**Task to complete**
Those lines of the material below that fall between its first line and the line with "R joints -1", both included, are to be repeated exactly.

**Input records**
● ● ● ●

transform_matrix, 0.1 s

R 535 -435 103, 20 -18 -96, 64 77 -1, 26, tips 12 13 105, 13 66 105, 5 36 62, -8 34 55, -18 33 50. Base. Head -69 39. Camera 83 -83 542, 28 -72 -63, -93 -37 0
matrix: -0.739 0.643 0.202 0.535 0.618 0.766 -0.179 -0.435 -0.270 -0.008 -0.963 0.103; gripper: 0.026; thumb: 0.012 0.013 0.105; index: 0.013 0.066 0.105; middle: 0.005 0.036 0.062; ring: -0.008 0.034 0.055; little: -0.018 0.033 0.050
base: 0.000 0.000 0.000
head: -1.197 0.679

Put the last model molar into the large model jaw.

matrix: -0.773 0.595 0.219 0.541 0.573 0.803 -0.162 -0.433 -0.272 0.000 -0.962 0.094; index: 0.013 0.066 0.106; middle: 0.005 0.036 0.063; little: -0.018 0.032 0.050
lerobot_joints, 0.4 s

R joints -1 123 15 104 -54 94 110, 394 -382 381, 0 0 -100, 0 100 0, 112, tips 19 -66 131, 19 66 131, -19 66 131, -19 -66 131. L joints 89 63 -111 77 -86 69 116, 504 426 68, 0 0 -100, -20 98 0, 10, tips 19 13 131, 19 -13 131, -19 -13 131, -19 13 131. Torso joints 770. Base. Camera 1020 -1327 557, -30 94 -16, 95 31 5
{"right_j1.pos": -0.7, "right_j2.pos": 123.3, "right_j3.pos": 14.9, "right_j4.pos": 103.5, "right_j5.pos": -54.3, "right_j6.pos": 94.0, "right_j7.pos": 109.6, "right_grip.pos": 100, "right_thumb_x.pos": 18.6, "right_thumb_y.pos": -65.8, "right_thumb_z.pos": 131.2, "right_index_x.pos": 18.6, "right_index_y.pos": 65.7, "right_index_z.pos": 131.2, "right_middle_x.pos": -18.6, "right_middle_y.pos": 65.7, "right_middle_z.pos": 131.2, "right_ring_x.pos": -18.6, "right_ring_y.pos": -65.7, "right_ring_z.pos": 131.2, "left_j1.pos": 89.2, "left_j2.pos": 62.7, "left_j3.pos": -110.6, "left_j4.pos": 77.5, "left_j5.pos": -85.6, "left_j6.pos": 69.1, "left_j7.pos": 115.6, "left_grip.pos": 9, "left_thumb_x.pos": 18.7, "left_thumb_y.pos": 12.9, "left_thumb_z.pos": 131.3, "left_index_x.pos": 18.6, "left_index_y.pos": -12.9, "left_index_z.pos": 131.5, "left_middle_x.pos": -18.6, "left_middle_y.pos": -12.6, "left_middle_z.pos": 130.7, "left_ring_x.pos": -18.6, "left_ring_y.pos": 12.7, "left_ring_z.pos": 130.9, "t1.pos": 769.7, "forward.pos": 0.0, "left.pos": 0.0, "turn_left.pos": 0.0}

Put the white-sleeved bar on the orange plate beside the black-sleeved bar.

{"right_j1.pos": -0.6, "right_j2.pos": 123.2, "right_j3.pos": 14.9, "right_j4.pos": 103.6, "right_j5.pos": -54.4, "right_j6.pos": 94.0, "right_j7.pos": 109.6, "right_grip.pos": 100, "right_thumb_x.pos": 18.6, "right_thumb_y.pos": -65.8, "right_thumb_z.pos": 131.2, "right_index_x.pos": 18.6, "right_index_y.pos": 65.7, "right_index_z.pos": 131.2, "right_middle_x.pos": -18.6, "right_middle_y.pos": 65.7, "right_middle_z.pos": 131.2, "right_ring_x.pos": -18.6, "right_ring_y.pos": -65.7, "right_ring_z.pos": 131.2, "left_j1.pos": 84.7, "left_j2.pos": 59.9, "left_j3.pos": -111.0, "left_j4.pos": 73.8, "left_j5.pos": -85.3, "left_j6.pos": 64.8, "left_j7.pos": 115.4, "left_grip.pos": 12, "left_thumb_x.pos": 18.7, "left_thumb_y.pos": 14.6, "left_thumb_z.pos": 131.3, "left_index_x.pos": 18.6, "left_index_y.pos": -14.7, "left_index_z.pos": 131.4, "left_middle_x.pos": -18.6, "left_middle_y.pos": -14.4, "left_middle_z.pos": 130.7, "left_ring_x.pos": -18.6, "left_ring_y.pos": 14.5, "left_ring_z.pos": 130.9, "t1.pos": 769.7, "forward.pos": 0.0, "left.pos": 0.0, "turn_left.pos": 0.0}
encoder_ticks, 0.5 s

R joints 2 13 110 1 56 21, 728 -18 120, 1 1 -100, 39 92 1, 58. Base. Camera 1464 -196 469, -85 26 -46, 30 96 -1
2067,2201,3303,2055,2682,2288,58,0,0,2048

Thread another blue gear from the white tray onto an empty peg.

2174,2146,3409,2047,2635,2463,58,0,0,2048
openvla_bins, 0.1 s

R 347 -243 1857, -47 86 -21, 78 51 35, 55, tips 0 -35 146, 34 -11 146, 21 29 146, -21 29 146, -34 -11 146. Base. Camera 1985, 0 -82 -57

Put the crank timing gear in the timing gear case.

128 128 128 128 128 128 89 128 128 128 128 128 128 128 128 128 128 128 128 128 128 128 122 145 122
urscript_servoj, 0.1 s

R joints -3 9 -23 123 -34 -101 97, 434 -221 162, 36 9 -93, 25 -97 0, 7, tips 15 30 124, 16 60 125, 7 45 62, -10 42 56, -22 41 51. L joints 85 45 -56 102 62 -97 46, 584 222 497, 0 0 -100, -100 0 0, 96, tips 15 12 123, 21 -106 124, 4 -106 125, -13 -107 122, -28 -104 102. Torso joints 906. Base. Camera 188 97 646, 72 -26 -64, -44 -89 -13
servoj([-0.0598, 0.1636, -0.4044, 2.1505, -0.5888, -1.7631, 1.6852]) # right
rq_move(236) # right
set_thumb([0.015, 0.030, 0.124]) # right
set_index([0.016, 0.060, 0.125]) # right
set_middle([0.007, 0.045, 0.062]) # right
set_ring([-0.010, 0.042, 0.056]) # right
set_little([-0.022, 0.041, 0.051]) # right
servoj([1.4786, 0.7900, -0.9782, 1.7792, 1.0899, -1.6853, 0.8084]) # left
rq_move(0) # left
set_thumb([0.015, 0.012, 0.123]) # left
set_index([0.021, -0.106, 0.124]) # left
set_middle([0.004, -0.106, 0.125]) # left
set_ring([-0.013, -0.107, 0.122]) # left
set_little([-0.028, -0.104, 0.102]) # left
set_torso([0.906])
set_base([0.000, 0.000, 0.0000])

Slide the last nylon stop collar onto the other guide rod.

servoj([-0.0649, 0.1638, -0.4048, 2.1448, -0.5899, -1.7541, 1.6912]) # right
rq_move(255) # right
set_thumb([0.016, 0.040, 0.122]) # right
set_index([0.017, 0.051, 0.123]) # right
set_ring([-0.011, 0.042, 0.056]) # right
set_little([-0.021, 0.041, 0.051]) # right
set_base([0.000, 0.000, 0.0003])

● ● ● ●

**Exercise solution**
transform_matrix, 0.1 s

R 535 -435 103, 20 -18 -96, 64 77 -1, 26, tips 12 13 105, 13 66 105, 5 36 62, -8 34 55, -18 33 50. Base. Head -69 39. Camera 83 -83 542, 28 -72 -63, -93 -37 0
matrix: -0.739 0.643 0.202 0.535 0.618 0.766 -0.179 -0.435 -0.270 -0.008 -0.963 0.103; gripper: 0.026; thumb: 0.012 0.013 0.105; index: 0.013 0.066 0.105; middle: 0.005 0.036 0.062; ring: -0.008 0.034 0.055; little: -0.018 0.033 0.050
base: 0.000 0.000 0.000
head: -1.197 0.679

Put the last model molar into the large model jaw.

matrix: -0.773 0.595 0.219 0.541 0.573 0.803 -0.162 -0.433 -0.272 0.000 -0.962 0.094; index: 0.013 0.066 0.106; middle: 0.005 0.036 0.063; little: -0.018 0.032 0.050
lerobot_joints, 0.4 s

R joints -1 123 15 104 -54 94 110, 394 -382 381, 0 0 -100, 0 100 0, 112, tips 19 -66 131, 19 66 131, -19 66 131, -19 -66 131. L joints 89 63 -111 77 -86 69 116, 504 426 68, 0 0 -100, -20 98 0, 10, tips 19 13 131, 19 -13 131, -19 -13 131, -19 13 131. Torso joints 770. Base. Camera 1020 -1327 557, -30 94 -16, 95 31 5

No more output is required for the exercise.